Community assessment has emerged as an effective framework to evaluate and develop methodologies, especially experiments in which participants are challenged to deduce biological problems such as determining the phenotypic consequences of genomic variation, protein structure, and system perturbations. Some such challenges use community-effort to engage a large community to see how well a certain method can achieve a certain goal. Successful challenge frameworks of this type are able not only to evaluate the effectiveness of methods but also to highlight innovation, progress, and bottlenecks in the field, to guide future research efforts, and to foster strong collaborative communities
Room: Columbus IJ Tuesday July 10, 8:35 am - 4:40 pm
Kieran R Campbell, University of British Columbia & BC Cancer Agency, Canada
Sohrab P Shah, University of British Columbia & BC Cancer Agency, Canada
In the past five years technological advances have given us the unprecedented ability to measure RNA and DNA at the single-cell level. This now enables us to routinely measure gene expression and genomic alterations across tens of thousands of cells, discovering new cell types, developmental lineages, and cell-specific mutational patterns. This new data has prompted an explosion in statistical and computational methods development (http://www.scrna-tools.org/) with over 150 tools being produced in the past few years.
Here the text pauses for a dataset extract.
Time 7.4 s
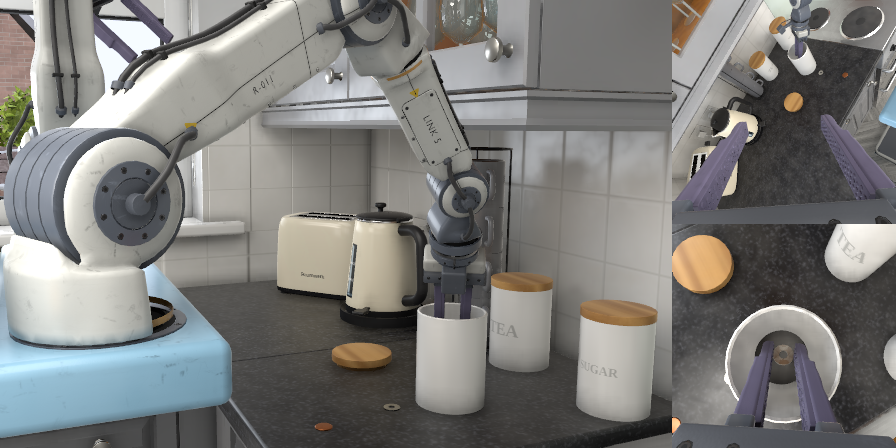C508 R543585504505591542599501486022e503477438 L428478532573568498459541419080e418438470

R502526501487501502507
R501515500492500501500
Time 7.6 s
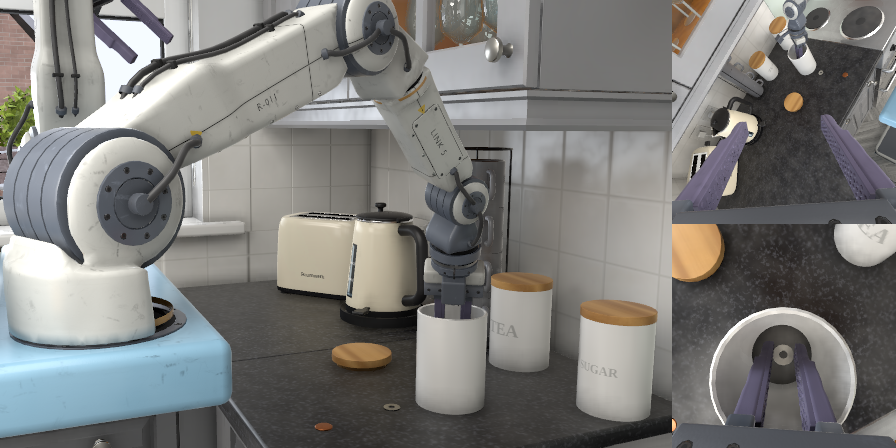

However, to-date the majority of methods developed have focused on either technical aspects (such as normalization and differential expression) or on applications in developmental biology such as lineage inference, with relatively little attention applied to the huge potential of single-cell data to unveil the complex biology behind cancer inception and progression. As one of the first workshops of its kind, this special session will bring together researchers developing computational and statistical methods for single-cell cancer biology. It will focus around (though not be limited to) four core topics:
1. Modelling cancer evolution
As tumors evolve they accumulate both point mutations and large structural rearrangements. The “life-histories” of these tumors are informative of the mutational processes that allow the cancer cells to evade the body’s checkpoints and can be predictive of future evolution and response to therapy. Methods covered under this topic could address: phylogenetic inference from single-cell data; inference of evolutionary processes from single-cell data; identifying singlecell cancer signatures; inference of fitness from single-cell analysis of population dynamics.
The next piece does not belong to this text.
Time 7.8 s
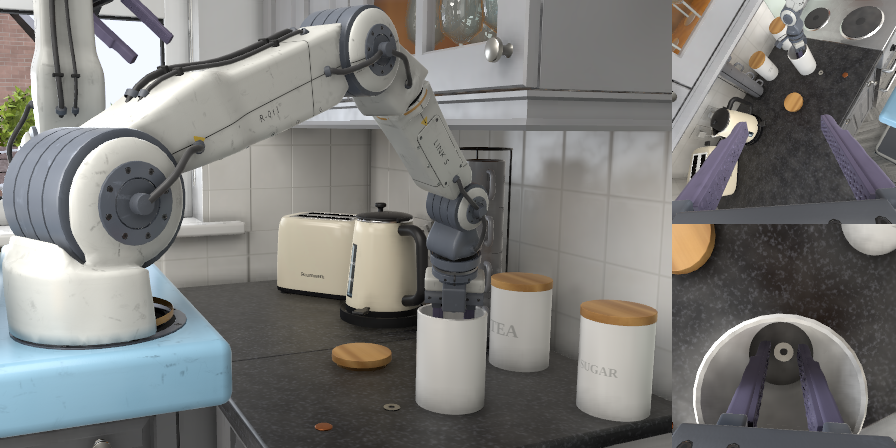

2. Integrative analyses of multi-modal data
A vast array of measurements can be made at single-cell resolution, including RNA and DNA-sequencing and epigenetic status such as methylation and chromatin accessibility. Methods covered in this topic will include: modelling of joint measurement assays (such as G&T-seq); relating and interpreting measurements from different technologies.
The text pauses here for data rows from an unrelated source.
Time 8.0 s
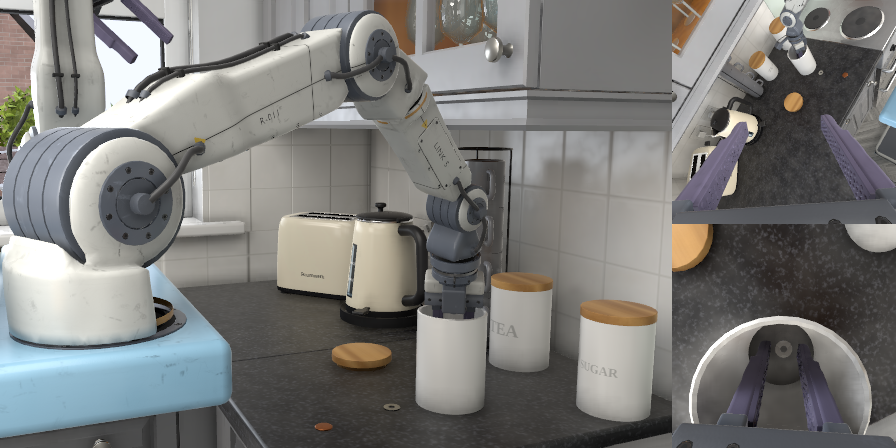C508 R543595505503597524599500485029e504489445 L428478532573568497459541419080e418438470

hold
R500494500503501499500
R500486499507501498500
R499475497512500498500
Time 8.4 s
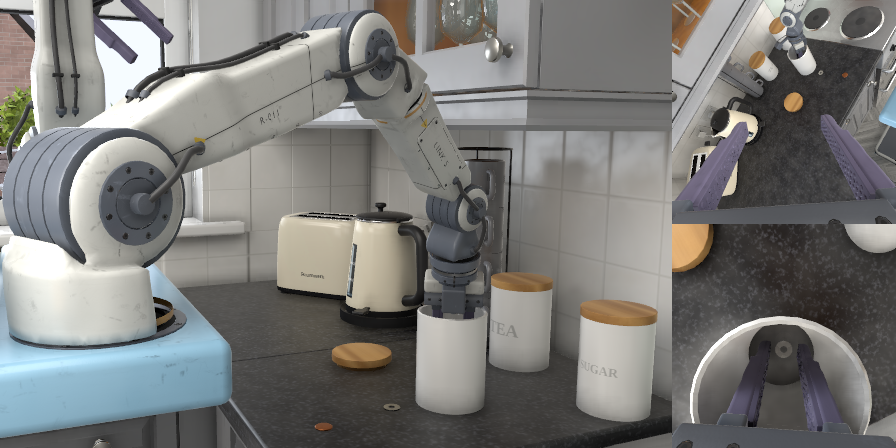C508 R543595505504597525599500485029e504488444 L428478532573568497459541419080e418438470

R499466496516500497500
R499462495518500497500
3. Scalable inference at the single-cell level
A typical single-cell RNA or DNA-seq dataset now contains around 100x more cells than it did just 5 years ago. As a result, there is a pressing need for computational and statistical methods that scale to “big data” sizes, particularly since fast computation allows iterative analyses by investigators, aiding SCANGEN: Single-cell cancer genomics ISMB 2018 Special Session Proposal biological interpretation. Methods covered in this topic will include: scalable statistical inference for single-cell data using methods such as stochastic optimization; computational tools for dealing with large single-cell datasets.
4. Interactions and perturbations at the single-cell level
This broad topic concerns methods to understand how cancer cells react to both their environment and external perturbation. Methods could address: how cells interact with their microenvironment; how cells respond to and resist chemotherapeutic interventions; how transcriptional programming and clonal selection are affected by genomic perturbations such as CRISPR.